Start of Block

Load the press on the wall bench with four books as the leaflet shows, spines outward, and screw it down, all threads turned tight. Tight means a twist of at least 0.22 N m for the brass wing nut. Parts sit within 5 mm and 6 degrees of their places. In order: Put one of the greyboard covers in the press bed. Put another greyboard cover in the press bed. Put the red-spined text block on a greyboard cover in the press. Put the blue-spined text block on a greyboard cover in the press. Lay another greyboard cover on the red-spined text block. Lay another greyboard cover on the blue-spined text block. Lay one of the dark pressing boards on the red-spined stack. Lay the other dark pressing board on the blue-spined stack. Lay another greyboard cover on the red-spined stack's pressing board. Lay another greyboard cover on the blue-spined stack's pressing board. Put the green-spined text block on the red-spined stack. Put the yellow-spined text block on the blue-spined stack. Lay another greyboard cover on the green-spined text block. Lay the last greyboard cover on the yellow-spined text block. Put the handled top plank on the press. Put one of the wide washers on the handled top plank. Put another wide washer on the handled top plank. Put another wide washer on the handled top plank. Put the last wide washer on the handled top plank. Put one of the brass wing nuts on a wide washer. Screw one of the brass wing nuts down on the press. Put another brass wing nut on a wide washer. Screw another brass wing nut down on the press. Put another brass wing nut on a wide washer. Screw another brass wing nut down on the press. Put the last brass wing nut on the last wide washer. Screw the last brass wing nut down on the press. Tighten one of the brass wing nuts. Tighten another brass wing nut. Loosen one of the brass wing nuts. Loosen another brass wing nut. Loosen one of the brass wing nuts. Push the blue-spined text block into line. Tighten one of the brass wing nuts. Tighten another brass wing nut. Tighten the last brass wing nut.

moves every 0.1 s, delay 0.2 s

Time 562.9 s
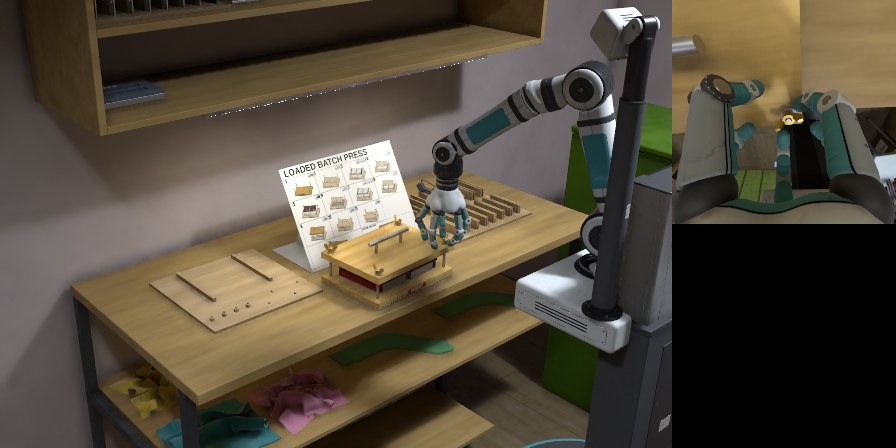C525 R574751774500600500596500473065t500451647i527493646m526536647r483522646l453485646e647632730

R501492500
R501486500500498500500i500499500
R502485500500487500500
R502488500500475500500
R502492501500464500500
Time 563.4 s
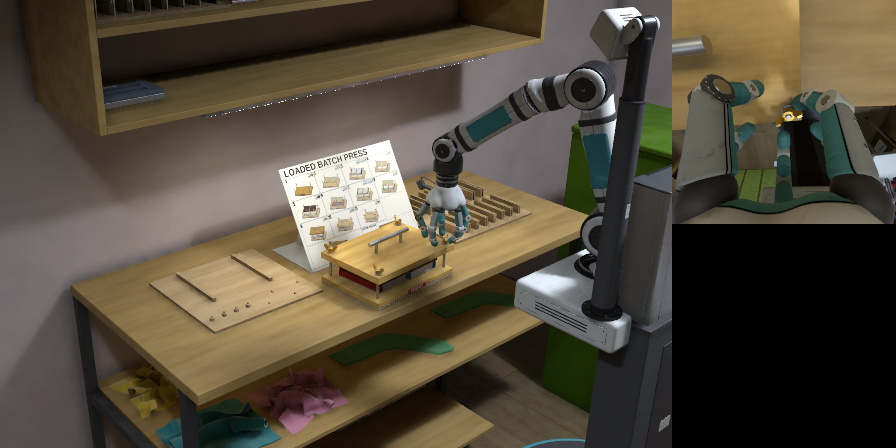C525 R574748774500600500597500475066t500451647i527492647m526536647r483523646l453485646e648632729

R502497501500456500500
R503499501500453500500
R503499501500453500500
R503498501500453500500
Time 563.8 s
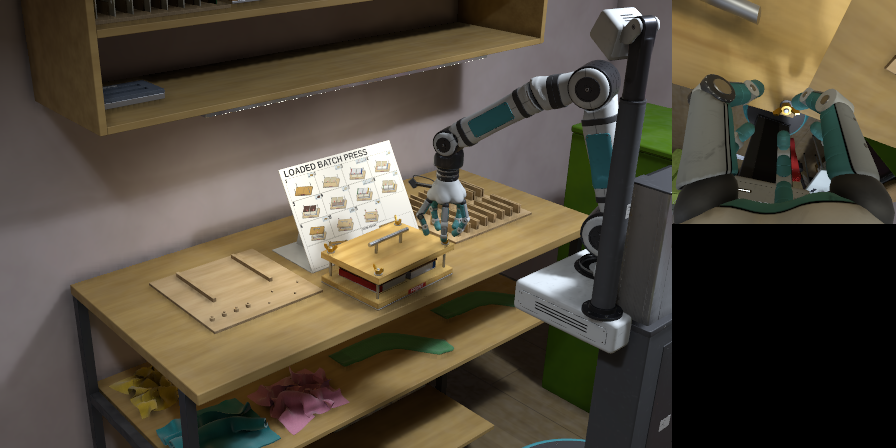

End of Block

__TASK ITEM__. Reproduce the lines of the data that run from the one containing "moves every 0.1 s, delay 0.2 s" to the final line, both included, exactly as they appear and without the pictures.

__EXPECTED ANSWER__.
moves every 0.1 s, delay 0.2 s

Time 562.9 s
C525 R574751774500600500596500473065t500451647i527493646m526536647r483522646l453485646e647632730

R501492500
R501486500500498500500i500499500
R502485500500487500500
R502488500500475500500
R502492501500464500500
Time 563.4 s
C525 R574748774500600500597500475066t500451647i527492647m526536647r483523646l453485646e648632729

R502497501500456500500
R503499501500453500500
R503499501500453500500
R503498501500453500500
Time 563.8 s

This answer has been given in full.